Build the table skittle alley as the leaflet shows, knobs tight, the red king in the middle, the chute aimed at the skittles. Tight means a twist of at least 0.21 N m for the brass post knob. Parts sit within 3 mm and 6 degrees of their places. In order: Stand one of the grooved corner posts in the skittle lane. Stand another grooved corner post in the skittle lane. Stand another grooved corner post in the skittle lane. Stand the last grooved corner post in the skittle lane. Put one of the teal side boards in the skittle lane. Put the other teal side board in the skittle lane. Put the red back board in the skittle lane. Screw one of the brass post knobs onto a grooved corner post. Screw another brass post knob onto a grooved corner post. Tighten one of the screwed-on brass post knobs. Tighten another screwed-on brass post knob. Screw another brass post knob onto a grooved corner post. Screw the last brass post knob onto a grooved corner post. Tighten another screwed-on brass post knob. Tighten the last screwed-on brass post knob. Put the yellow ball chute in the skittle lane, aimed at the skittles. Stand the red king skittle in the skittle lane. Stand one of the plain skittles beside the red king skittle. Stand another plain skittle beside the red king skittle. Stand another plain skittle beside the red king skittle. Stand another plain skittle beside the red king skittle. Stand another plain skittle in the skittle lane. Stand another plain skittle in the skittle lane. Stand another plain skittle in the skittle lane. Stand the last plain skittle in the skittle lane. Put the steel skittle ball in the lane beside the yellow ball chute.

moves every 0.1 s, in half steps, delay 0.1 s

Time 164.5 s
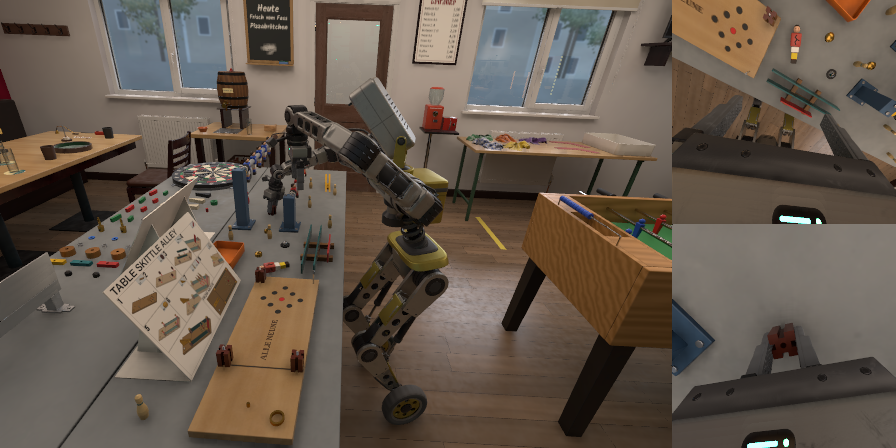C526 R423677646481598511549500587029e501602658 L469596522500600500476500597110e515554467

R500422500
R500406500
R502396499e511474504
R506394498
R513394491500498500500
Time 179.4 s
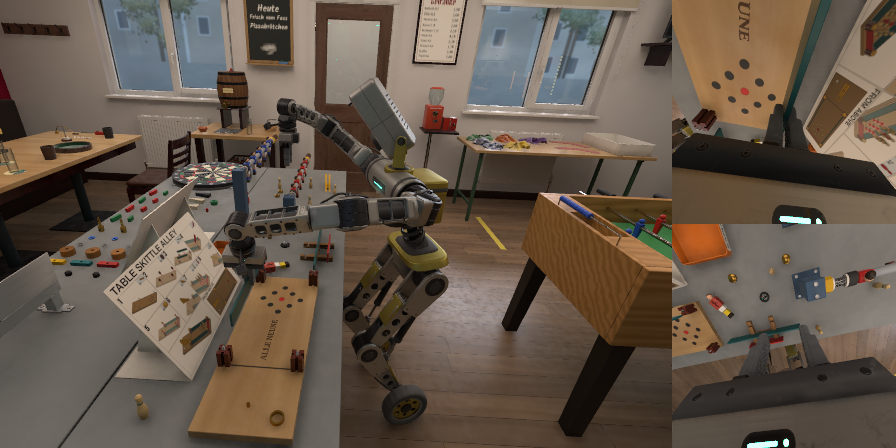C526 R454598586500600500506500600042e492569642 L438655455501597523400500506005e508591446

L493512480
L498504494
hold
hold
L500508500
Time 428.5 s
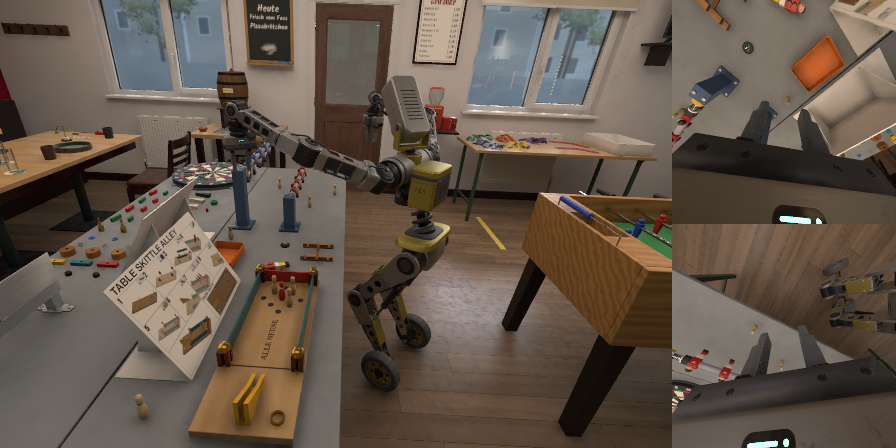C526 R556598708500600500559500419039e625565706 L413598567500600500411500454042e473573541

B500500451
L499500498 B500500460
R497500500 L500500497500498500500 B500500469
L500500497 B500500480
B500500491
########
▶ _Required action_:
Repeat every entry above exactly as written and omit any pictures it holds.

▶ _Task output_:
Build the table skittle alley as the leaflet shows, knobs tight, the red king in the middle, the chute aimed at the skittles. Tight means a twist of at least 0.21 N m for the brass post knob. Parts sit within 3 mm and 6 degrees of their places. In order: Stand one of the grooved corner posts in the skittle lane. Stand another grooved corner post in the skittle lane. Stand another grooved corner post in the skittle lane. Stand the last grooved corner post in the skittle lane. Put one of the teal side boards in the skittle lane. Put the other teal side board in the skittle lane. Put the red back board in the skittle lane. Screw one of the brass post knobs onto a grooved corner post. Screw another brass post knob onto a grooved corner post. Tighten one of the screwed-on brass post knobs. Tighten another screwed-on brass post knob. Screw another brass post knob onto a grooved corner post. Screw the last brass post knob onto a grooved corner post. Tighten another screwed-on brass post knob. Tighten the last screwed-on brass post knob. Put the yellow ball chute in the skittle lane, aimed at the skittles. Stand the red king skittle in the skittle lane. Stand one of the plain skittles beside the red king skittle. Stand another plain skittle beside the red king skittle. Stand another plain skittle beside the red king skittle. Stand another plain skittle beside the red king skittle. Stand another plain skittle in the skittle lane. Stand another plain skittle in the skittle lane. Stand another plain skittle in the skittle lane. Stand the last plain skittle in the skittle lane. Put the steel skittle ball in the lane beside the yellow ball chute.

moves every 0.1 s, in half steps, delay 0.1 s

Time 164.5 s
C526 R423677646481598511549500587029e501602658 L469596522500600500476500597110e515554467

R500422500
R500406500
R502396499e511474504
R506394498
R513394491500498500500
Time 179.4 s
C526 R454598586500600500506500600042e492569642 L438655455501597523400500506005e508591446

L493512480
L498504494
hold
hold
L500508500
Time 428.5 s
C526 R556598708500600500559500419039e625565706 L413598567500600500411500454042e473573541

B500500451
L499500498 B500500460
R497500500 L500500497500498500500 B500500469
L500500497 B500500480
B500500491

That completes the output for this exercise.